Nonetheless, the majority explains, agricultural workers are only excluded from the benefits and protections of the NLRA and chapter 663 in the interests of administrative efficiency. 147 Or.App. at 114, 935 P.2d at 473. The majority simply misses the point: the legislature has expressed, by necessary implication, a specific policy in its choice to exclude agricultural workers from coverage under chapter 663. That expression of legislative policy directly conflicts with the cause of action that the majority creates for agricultural workers here. It seems to me incongruous to expressly provide that it is not an unlawful labor practice to fire an agricultural worker for engaging in union activity and then, in the same breath, to say that we may nonetheless hold you liable under the common law if you do.

In this case, the majority has undertaken the task of fixing what it believes is bad law. We are not, however, in the position of second-guessing legislative policies. In an analogous situation, the Supreme Court in Holien v. Sears, Roebuck & Co., 298 Or. 76, 689 P.2d 1292 (1984), said:

"The responsibility of this court is to apply and interpret the law, not to assume the role of a legislature chamber. As we said in Burnette v.
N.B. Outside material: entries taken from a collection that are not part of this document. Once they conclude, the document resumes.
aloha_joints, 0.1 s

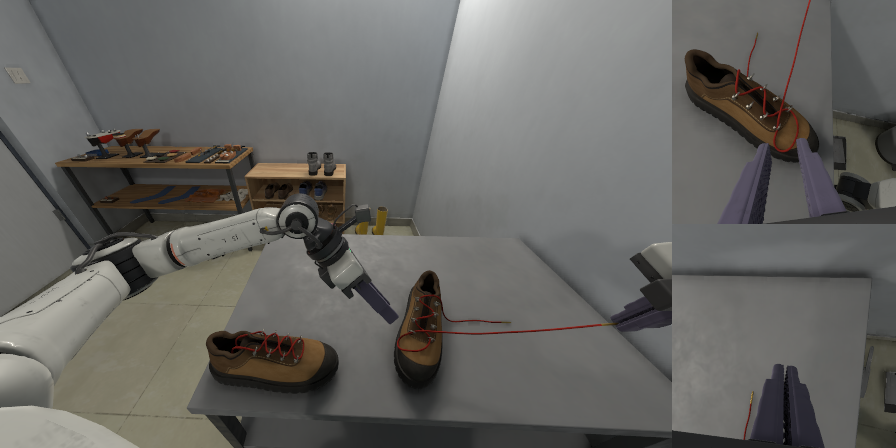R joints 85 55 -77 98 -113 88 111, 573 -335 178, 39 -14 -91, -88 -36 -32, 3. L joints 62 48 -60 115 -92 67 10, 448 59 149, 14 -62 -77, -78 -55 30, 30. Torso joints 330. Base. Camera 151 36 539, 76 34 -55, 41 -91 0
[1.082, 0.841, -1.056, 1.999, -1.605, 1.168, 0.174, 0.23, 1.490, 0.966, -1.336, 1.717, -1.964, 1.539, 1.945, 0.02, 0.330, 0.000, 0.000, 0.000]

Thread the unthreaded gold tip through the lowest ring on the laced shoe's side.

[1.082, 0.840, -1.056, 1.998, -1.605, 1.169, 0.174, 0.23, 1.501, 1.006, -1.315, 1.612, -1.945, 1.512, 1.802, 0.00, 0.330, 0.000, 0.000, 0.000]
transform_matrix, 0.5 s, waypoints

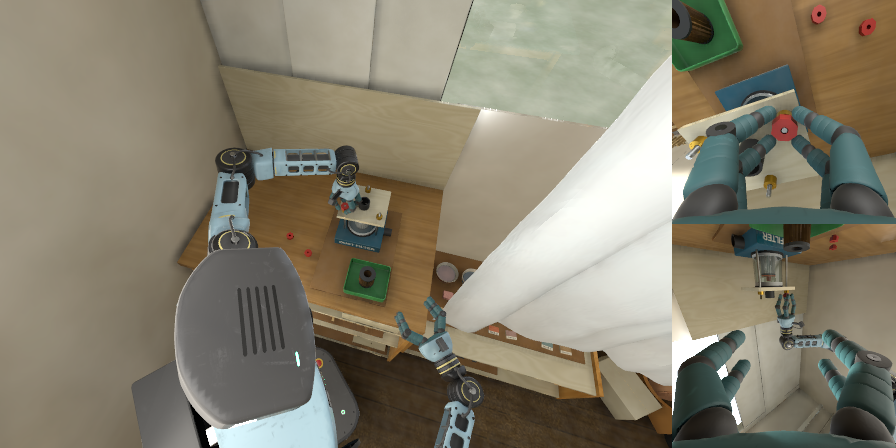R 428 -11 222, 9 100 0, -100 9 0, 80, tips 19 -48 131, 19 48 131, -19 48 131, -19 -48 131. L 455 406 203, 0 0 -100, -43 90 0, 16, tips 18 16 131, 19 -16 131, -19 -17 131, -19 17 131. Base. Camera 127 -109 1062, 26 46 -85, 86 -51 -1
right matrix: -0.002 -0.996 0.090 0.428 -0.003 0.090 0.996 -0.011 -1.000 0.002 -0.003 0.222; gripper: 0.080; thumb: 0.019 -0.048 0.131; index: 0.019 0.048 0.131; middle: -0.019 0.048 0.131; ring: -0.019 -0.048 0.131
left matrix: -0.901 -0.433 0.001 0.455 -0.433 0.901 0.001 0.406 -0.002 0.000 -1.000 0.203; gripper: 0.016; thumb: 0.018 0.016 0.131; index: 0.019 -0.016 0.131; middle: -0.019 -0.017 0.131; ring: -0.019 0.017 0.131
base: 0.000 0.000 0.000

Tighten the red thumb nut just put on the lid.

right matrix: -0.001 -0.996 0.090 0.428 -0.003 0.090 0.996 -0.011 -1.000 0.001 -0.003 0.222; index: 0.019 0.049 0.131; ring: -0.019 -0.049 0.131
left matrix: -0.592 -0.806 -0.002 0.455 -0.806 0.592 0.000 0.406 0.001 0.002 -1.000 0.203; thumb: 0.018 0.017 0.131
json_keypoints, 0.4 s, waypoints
Wahl, 284 Or 705, 712, 588 P.2d 1105 (1978):

"` * * * If there is any chance that invasion into the field by the court's establishment of a civil cause of action might interfere with the total legislative scheme, courts should err on the side of non-intrusion because it is always possible for the legislature to establish such a civil cause of action if it desires. Courts have no omnipotence in the field of planning, particularly social planning of the kind involved here. Courts should exercise restraint in the fields in which the legislature has attempted fairly comprehensive *475 social regulations.'" Id. at 95-96, 689 P.2d 1292.

Whether the statutes that the legislature promulgates embody the best or proper policy considerations is not for us to decide. And that is the majority's failing here.

For these reasons I dissent.


[1] Defendant also relies on the following statement by the Oregon Supreme Court in Wallace v. International Association of Mechanics, 155 Or. 652, 660, 63 P.2d 1090 (1936):

"Since [the Oregon statute] and the [Norris-La Guardia Act] are substantially the same, we may reasonably assume that the legislature of this state had the same intention as had Congress in the enactment of such legislation."

[1] For example, chapter 663 makes it an "unfair labor practice" for an employer to discharge an employee for organizing with other employees. See, e.g., ORS 663.125.